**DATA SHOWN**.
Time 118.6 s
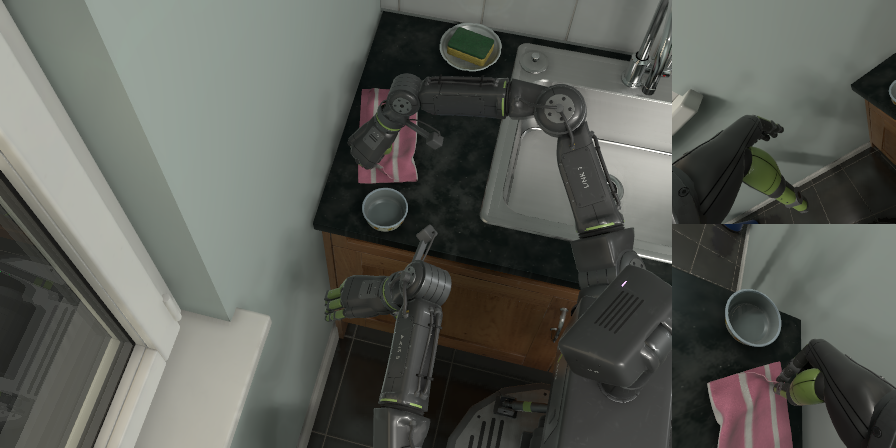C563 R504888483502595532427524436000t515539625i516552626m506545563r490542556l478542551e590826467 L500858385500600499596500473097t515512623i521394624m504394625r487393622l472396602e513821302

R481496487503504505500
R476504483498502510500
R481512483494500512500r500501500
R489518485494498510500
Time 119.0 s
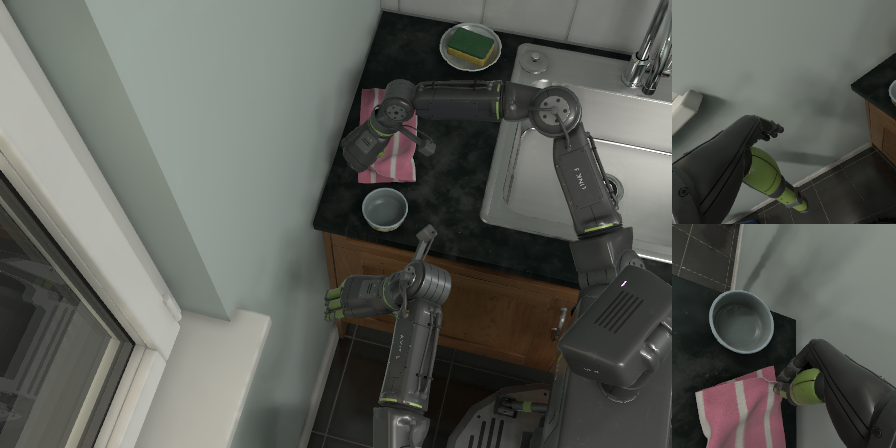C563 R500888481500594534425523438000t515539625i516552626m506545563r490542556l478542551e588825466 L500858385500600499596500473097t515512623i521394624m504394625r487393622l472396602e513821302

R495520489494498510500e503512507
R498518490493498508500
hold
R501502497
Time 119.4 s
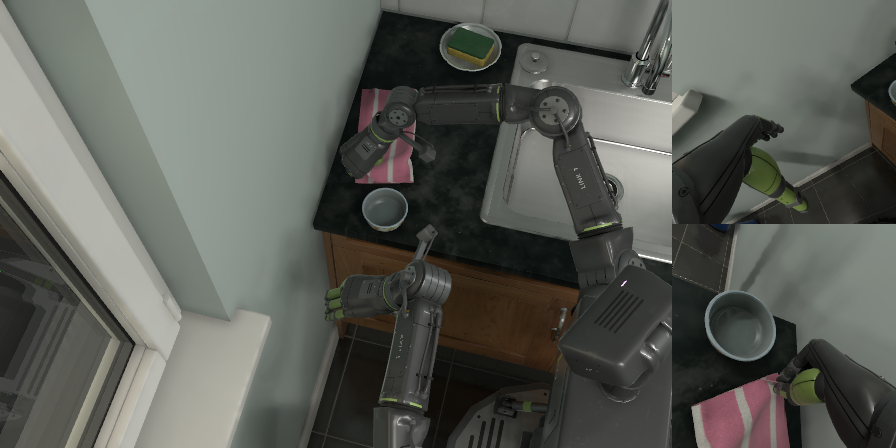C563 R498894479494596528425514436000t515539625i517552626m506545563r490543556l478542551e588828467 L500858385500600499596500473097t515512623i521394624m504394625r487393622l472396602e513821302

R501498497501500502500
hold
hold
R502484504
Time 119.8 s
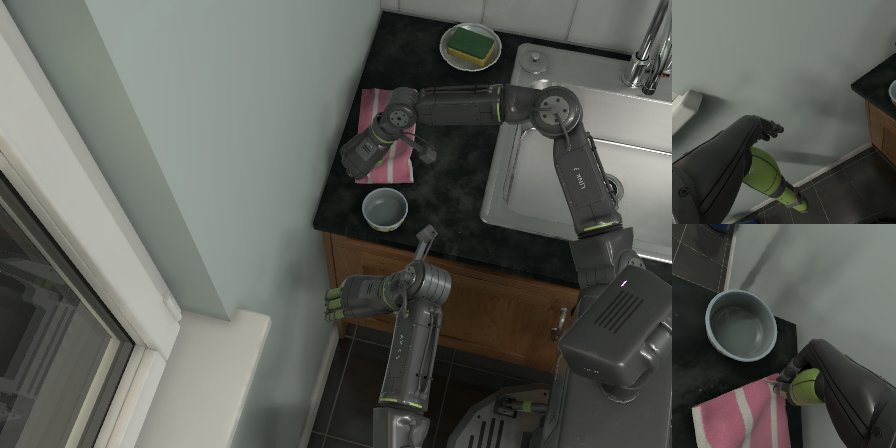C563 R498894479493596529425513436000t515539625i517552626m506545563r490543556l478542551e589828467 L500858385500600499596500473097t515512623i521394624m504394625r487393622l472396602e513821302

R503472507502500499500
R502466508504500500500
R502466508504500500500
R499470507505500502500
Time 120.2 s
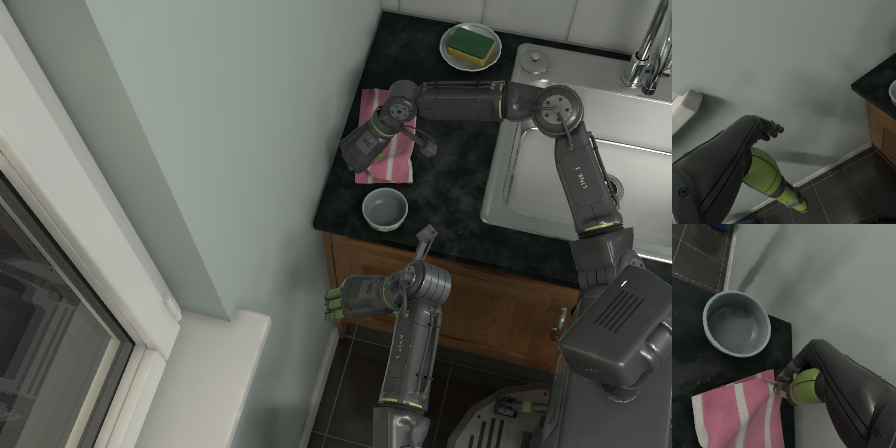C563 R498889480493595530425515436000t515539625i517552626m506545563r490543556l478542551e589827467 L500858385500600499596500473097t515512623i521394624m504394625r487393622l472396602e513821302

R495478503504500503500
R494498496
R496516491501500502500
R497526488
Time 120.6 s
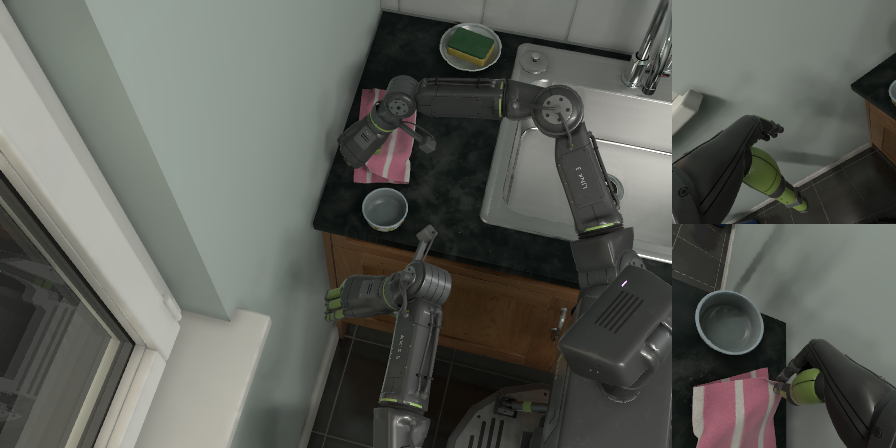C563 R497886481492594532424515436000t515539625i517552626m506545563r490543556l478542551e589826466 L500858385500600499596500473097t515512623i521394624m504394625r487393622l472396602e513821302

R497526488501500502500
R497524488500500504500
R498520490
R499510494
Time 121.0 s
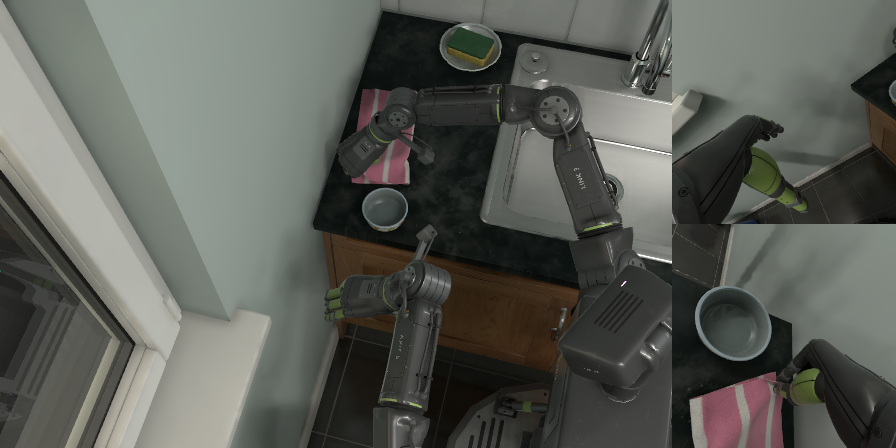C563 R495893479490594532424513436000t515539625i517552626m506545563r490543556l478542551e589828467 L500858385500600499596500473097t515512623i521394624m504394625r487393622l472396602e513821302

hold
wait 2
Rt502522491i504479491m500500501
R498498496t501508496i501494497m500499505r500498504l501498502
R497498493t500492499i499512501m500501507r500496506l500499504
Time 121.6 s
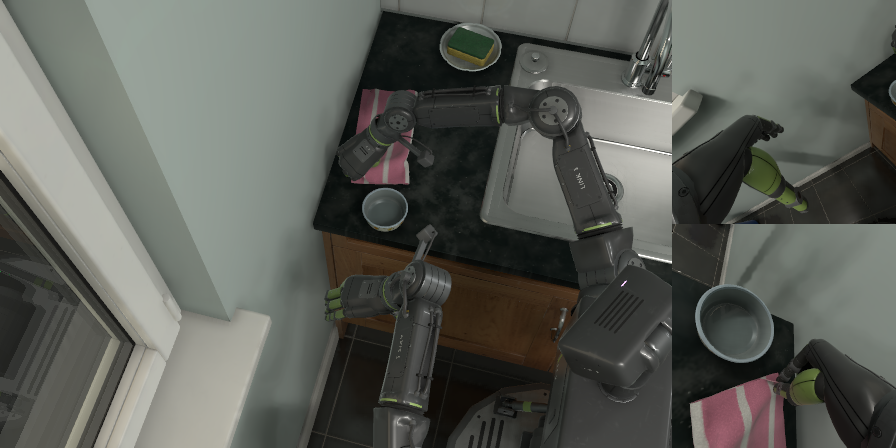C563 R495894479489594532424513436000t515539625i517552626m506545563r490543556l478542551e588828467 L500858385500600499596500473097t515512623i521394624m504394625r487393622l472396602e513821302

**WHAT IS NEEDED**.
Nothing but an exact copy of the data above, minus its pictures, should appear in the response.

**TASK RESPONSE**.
Time 118.6 s
C563 R504888483502595532427524436000t515539625i516552626m506545563r490542556l478542551e590826467 L500858385500600499596500473097t515512623i521394624m504394625r487393622l472396602e513821302

R481496487503504505500
R476504483498502510500
R481512483494500512500r500501500
R489518485494498510500
Time 119.0 s
C563 R500888481500594534425523438000t515539625i516552626m506545563r490542556l478542551e588825466 L500858385500600499596500473097t515512623i521394624m504394625r487393622l472396602e513821302

R495520489494498510500e503512507
R498518490493498508500
hold
R501502497
Time 119.4 s
C563 R498894479494596528425514436000t515539625i517552626m506545563r490543556l478542551e588828467 L500858385500600499596500473097t515512623i521394624m504394625r487393622l472396602e513821302

R501498497501500502500
hold
hold
R502484504
Time 119.8 s
C563 R498894479493596529425513436000t515539625i517552626m506545563r490543556l478542551e589828467 L500858385500600499596500473097t515512623i521394624m504394625r487393622l472396602e513821302

R503472507502500499500
R502466508504500500500
R502466508504500500500
R499470507505500502500
Time 120.2 s
C563 R498889480493595530425515436000t515539625i517552626m506545563r490543556l478542551e589827467 L500858385500600499596500473097t515512623i521394624m504394625r487393622l472396602e513821302

R495478503504500503500
R494498496
R496516491501500502500
R497526488
Time 120.6 s
C563 R497886481492594532424515436000t515539625i517552626m506545563r490543556l478542551e589826466 L500858385500600499596500473097t515512623i521394624m504394625r487393622l472396602e513821302

R497526488501500502500
R497524488500500504500
R498520490
R499510494
Time 121.0 s
C563 R495893479490594532424513436000t515539625i517552626m506545563r490543556l478542551e589828467 L500858385500600499596500473097t515512623i521394624m504394625r487393622l472396602e513821302

hold
wait 2
Rt502522491i504479491m500500501
R498498496t501508496i501494497m500499505r500498504l501498502
R497498493t500492499i499512501m500501507r500496506l500499504
Time 121.6 s
C563 R495894479489594532424513436000t515539625i517552626m506545563r490543556l478542551e588828467 L500858385500600499596500473097t515512623i521394624m504394625r487393622l472396602e513821302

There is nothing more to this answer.